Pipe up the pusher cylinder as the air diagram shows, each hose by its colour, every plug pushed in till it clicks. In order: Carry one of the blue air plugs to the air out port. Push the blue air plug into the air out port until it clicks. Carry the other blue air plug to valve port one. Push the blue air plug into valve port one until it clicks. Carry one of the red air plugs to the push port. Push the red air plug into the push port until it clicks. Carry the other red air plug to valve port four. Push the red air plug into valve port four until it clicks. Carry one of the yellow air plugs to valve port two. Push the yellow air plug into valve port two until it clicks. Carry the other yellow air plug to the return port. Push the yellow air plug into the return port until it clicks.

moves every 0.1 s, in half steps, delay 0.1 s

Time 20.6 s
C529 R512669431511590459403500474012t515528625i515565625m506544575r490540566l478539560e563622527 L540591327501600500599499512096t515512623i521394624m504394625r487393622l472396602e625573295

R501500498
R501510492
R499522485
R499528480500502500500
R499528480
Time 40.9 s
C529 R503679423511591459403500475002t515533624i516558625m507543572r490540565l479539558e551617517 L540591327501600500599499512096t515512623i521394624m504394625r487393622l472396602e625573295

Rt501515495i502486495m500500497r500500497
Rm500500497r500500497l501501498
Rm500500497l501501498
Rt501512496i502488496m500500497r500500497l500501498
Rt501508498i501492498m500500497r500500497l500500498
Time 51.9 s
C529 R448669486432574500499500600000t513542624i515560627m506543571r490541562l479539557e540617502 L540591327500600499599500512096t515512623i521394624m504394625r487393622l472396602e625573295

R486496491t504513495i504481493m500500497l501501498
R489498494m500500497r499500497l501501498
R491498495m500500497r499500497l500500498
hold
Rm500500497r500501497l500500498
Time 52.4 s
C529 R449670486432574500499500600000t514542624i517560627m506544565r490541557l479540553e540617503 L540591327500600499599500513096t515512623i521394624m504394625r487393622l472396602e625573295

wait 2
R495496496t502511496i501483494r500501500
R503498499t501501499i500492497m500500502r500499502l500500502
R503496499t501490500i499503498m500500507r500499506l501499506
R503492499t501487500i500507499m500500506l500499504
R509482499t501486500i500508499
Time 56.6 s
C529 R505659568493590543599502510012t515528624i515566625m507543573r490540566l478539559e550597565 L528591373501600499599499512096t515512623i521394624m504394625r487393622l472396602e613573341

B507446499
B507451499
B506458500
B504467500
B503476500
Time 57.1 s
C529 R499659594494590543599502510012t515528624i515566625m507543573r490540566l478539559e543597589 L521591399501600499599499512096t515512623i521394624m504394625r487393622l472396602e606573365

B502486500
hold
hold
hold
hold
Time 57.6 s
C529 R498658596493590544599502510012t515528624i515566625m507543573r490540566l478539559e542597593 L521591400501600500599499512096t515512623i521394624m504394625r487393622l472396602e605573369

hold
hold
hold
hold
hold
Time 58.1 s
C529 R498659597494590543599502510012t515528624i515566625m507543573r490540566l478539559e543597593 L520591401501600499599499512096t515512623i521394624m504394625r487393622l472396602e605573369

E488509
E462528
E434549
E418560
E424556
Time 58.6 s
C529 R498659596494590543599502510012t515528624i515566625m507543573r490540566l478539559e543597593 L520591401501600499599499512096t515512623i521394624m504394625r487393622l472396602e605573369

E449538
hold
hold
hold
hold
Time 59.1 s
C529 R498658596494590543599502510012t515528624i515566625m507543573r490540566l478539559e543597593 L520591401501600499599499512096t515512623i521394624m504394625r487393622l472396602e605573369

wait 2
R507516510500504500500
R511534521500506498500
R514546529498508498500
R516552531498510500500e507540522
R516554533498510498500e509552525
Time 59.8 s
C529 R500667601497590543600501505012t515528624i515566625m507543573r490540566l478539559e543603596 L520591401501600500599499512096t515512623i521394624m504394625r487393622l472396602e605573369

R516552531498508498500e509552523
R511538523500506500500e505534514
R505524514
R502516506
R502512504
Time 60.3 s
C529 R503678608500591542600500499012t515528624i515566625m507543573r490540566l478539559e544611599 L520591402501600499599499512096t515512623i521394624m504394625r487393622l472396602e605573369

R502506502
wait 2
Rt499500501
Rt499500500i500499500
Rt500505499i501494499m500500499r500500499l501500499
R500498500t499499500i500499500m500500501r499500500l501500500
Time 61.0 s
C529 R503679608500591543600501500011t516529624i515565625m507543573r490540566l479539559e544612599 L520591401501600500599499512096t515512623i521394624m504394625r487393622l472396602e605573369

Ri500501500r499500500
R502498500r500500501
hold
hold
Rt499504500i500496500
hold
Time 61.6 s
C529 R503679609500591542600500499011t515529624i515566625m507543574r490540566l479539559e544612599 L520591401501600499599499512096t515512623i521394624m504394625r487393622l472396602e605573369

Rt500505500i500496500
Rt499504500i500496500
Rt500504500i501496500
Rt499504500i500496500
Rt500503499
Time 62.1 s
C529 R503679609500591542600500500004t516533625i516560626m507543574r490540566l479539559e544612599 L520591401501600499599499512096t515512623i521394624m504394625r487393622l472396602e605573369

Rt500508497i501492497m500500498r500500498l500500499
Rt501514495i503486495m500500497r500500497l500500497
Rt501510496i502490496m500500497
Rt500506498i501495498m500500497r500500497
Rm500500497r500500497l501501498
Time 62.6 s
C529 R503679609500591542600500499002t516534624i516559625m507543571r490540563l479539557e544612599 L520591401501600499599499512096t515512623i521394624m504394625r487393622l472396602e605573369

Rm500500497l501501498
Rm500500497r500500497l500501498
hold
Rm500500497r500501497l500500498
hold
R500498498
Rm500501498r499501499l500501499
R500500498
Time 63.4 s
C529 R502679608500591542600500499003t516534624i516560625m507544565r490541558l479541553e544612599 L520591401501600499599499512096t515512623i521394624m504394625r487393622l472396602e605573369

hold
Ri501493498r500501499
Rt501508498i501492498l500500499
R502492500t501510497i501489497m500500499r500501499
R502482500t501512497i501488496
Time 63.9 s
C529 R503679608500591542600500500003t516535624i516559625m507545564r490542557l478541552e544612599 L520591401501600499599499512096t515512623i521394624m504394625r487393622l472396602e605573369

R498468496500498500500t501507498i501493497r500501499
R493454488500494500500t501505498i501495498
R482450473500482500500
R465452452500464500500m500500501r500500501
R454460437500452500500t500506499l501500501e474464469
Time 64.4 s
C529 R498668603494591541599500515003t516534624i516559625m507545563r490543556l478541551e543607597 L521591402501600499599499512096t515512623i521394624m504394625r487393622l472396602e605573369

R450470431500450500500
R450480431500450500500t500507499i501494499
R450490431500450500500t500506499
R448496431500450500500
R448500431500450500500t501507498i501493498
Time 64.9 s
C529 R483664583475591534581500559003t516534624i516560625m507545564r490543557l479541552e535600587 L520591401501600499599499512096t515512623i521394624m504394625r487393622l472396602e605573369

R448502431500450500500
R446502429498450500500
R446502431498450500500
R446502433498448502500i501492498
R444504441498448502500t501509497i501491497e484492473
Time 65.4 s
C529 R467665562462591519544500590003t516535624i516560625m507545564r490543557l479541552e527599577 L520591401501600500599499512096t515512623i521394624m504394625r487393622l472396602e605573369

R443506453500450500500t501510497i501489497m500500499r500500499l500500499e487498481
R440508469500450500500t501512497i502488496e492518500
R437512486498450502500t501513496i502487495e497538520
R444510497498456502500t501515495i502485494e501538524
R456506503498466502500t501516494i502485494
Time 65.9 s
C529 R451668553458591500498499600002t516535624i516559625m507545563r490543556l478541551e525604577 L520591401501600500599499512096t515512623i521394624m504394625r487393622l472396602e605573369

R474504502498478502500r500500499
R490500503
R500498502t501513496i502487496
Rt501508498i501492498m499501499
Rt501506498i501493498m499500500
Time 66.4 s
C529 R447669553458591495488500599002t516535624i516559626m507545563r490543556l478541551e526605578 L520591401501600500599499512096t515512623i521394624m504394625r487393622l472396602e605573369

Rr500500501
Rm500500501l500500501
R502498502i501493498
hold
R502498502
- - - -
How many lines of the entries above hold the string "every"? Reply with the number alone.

2